L14-15: "The residual from the minimization procedure (i.e. the ocean currents)" -> To be precise, shouldn't the "i.e." be replaced by something like "interpreted as"?
L38: "such as" -> which, apart from SIC and SIT?
L66: "geostrophic wind" -> I suggest to write "surface geostropic wind" (to make clear it's the SLP-based geostrophic wind; after all, also the geostrophic wind varies with height).
L73,74: Do you know why the small value of 1%, which relates rather to the stronger geostrophic winds (as you describe above), is used in combination with the weaker near-surface winds? Was that simply a mistake (you also show that the PP estimates are low-speed-biased)? However, see next point...

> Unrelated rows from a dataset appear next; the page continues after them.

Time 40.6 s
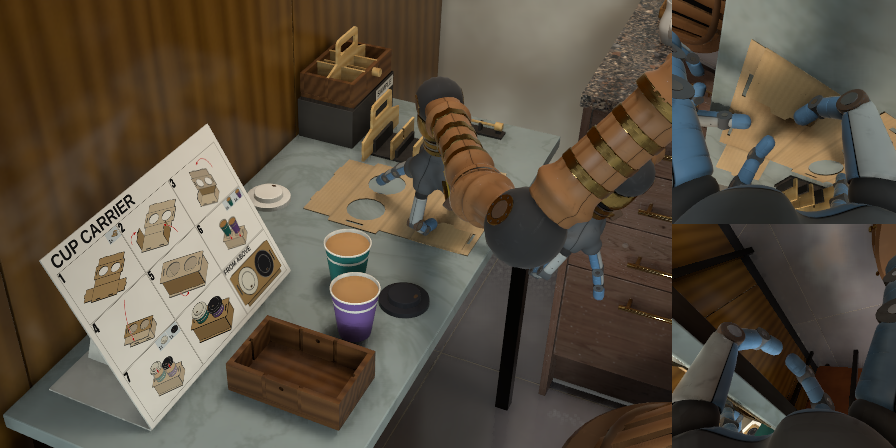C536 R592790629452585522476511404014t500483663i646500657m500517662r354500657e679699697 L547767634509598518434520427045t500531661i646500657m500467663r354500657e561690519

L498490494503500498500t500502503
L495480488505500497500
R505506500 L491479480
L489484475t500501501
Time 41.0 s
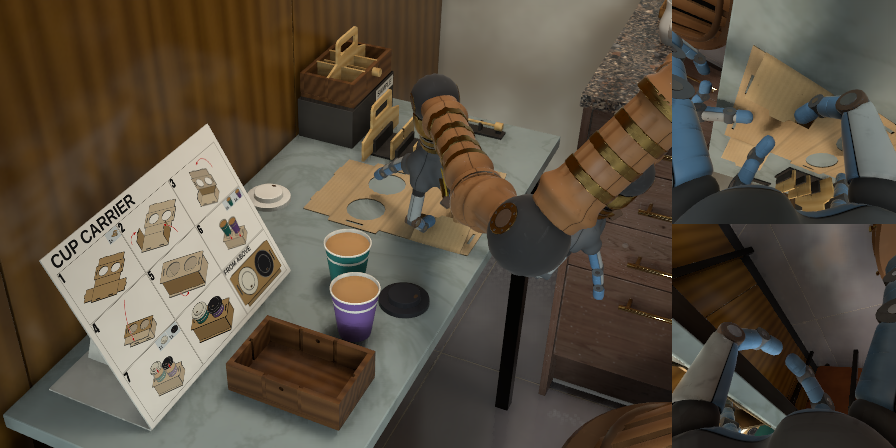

L148-149: Here you state (seemingly contradicting the former?) that PP uses geostrophic winds, and a 20° turning angle (although the latter should be more applicable to actual winds?).

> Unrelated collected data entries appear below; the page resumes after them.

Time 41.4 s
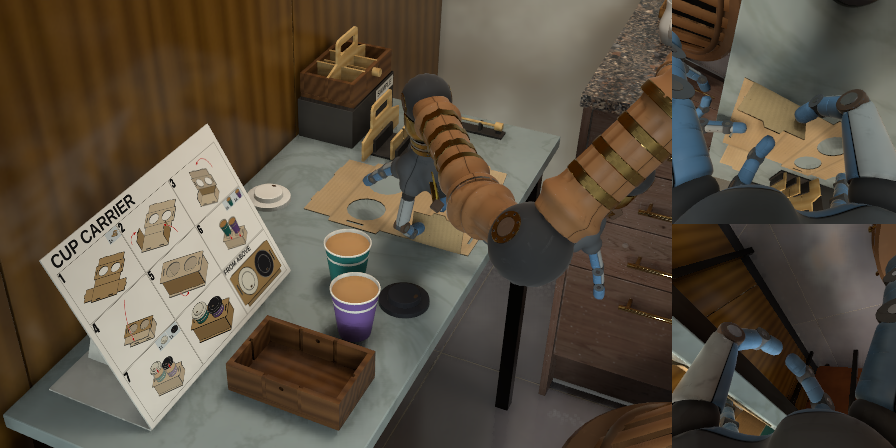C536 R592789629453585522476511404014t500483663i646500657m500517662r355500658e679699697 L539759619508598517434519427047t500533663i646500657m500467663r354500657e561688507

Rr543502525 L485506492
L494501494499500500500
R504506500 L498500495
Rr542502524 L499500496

L201: Why is U_w the geostrophic and not the actual surface current?
L228-229: "Assuming that the component of ice motion that is not explained by the winds can be attributed to ice-ocean drag..." - Wouldn't it be more precise to say: "Assuming that the component of ice motion that is not explained by the winds (AND ICE THICKNESS) can be attributed to THE MODIFICATION OF THE ice-ocean drag BY OCEAN SURFACE CURRENTS"...? Regarding the latter, I mean that the ice-ocean drag is in general already contained in the "wind-ice transfer coefficient", but in the baseline only for an ocean at rest.

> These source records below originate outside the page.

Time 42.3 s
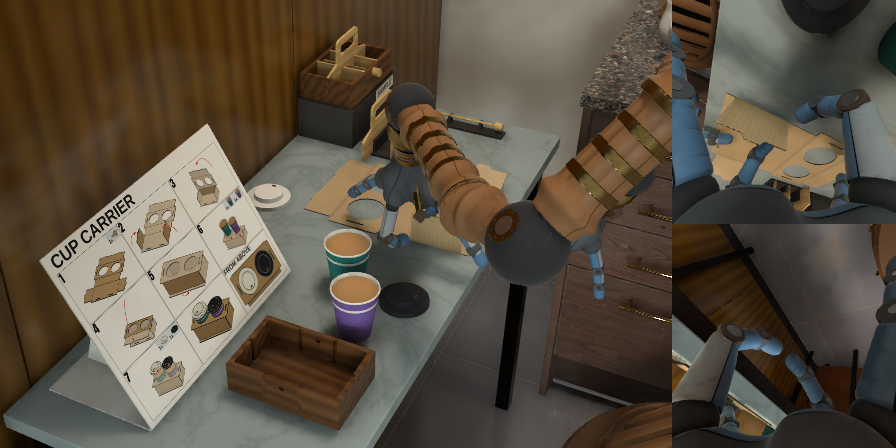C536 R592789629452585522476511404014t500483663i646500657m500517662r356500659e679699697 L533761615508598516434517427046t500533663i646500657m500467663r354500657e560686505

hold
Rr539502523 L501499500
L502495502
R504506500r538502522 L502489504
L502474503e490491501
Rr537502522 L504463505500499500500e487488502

Table 1: I would recommend to provide one more digit for the alpha values and angles.
Table 1: The mean angle error difference between alpha_0 and alpha_p is about 9, although the angle parameter difference is only about 3. Can you explain this discrepancy?
L284-287: It looks like the differences in R-squared are to a large degree due to the long-term trend rather than the "interannual variability". The letter could be isolated by considering detrended anomalies. In any case, I recommend to clarify that this is mostly about the long-term trend rather than "interannual variations", if I'm not mistaken.
L330-332: "Highest relative errors are expected in the winter, since the ice speed is at a seasonal minimum, and the root-mean-square error is maximal due to wintertime ice interactions not being represented by a free drift model." - I fully agree, but shouldn't it be mentioned that your approach - by inclduing sea-ice thickniss - accounts for some of the rheological affects in a very simple way (and thus is not really a "free-drift" approach, see one of the main points above)?
L384-391: Here I'm just a bit irritated that you start the section with this discussion-type paragraph rather than putting it after the results in the first place.
Fig. 1: Please mention in the caption for which time period this is. Is it only the common period until 2014? I'm asking because the yellow blob north of Sewernaja Semlja looks a bit like this is due to a single expedition where many buoys were deployed, such as the first months of the MOSAiC expedition, although that would be only 2019? This also made me wonder whether some data thinning at very data-rich places and times would be helpful in order not to overfit to such strongly non-independent data?
Fig. 5 caption: "weighted by the mean buoy drift speed" -> shouldn't it rather be "divided by ..."?
########## Typos, inaccurate grammar, etc. (incomplete, please check throughout the manuscript):
L13: "The wind turning angle that minimize the cost function is equal of 25°" -> "minimizeS" and "equal to"
L21: "datasets that includes" -> omit "s"
L212-214: Please check grammar.
L202: Omit comma.
L221: lest-squares -> least-squares
L244: contest -> context
L252: In the parantheses, are there additional parantheses, a comma, or similar missing?